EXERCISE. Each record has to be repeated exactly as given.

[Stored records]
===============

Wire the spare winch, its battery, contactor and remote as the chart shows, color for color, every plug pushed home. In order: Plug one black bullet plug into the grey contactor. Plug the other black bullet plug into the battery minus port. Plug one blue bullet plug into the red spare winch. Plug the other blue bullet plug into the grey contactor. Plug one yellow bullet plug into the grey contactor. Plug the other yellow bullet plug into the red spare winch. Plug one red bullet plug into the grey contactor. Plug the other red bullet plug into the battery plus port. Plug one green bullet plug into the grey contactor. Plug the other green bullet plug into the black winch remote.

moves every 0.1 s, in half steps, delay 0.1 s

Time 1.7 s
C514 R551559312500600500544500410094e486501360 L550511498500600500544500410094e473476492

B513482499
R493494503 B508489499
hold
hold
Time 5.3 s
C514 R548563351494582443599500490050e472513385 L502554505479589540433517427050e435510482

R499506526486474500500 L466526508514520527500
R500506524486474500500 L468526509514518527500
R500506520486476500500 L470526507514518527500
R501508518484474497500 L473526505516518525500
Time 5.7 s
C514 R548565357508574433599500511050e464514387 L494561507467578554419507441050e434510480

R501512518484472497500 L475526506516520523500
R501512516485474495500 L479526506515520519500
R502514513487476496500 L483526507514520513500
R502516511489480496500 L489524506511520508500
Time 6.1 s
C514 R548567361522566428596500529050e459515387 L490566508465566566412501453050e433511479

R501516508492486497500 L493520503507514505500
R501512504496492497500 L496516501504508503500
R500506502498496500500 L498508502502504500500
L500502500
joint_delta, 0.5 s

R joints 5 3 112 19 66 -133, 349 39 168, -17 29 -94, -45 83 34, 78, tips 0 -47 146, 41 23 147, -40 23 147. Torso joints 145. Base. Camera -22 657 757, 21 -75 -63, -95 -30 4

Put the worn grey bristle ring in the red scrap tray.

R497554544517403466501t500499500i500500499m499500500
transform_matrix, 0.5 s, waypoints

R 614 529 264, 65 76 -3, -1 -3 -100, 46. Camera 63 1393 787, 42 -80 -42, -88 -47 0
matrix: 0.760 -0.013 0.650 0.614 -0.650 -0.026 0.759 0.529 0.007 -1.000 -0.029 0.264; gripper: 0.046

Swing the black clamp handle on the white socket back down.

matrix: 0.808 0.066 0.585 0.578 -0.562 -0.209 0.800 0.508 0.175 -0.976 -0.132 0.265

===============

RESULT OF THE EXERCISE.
Wire the spare winch, its battery, contactor and remote as the chart shows, color for color, every plug pushed home. In order: Plug one black bullet plug into the grey contactor. Plug the other black bullet plug into the battery minus port. Plug one blue bullet plug into the red spare winch. Plug the other blue bullet plug into the grey contactor. Plug one yellow bullet plug into the grey contactor. Plug the other yellow bullet plug into the red spare winch. Plug one red bullet plug into the grey contactor. Plug the other red bullet plug into the battery plus port. Plug one green bullet plug into the grey contactor. Plug the other green bullet plug into the black winch remote.

moves every 0.1 s, in half steps, delay 0.1 s

Time 1.7 s
C514 R551559312500600500544500410094e486501360 L550511498500600500544500410094e473476492

B513482499
R493494503 B508489499
hold
hold
Time 5.3 s
C514 R548563351494582443599500490050e472513385 L502554505479589540433517427050e435510482

R499506526486474500500 L466526508514520527500
R500506524486474500500 L468526509514518527500
R500506520486476500500 L470526507514518527500
R501508518484474497500 L473526505516518525500
Time 5.7 s
C514 R548565357508574433599500511050e464514387 L494561507467578554419507441050e434510480

R501512518484472497500 L475526506516520523500
R501512516485474495500 L479526506515520519500
R502514513487476496500 L483526507514520513500
R502516511489480496500 L489524506511520508500
Time 6.1 s
C514 R548567361522566428596500529050e459515387 L490566508465566566412501453050e433511479

R501516508492486497500 L493520503507514505500
R501512504496492497500 L496516501504508503500
R500506502498496500500 L498508502502504500500
L500502500
joint_delta, 0.5 s

R joints 5 3 112 19 66 -133, 349 39 168, -17 29 -94, -45 83 34, 78, tips 0 -47 146, 41 23 147, -40 23 147. Torso joints 145. Base. Camera -22 657 757, 21 -75 -63, -95 -30 4

Put the worn grey bristle ring in the red scrap tray.

R497554544517403466501t500499500i500500499m499500500
transform_matrix, 0.5 s, waypoints

R 614 529 264, 65 76 -3, -1 -3 -100, 46. Camera 63 1393 787, 42 -80 -42, -88 -47 0
matrix: 0.760 -0.013 0.650 0.614 -0.650 -0.026 0.759 0.529 0.007 -1.000 -0.029 0.264; gripper: 0.046

Swing the black clamp handle on the white socket back down.

matrix: 0.808 0.066 0.585 0.578 -0.562 -0.209 0.800 0.508 0.175 -0.976 -0.132 0.265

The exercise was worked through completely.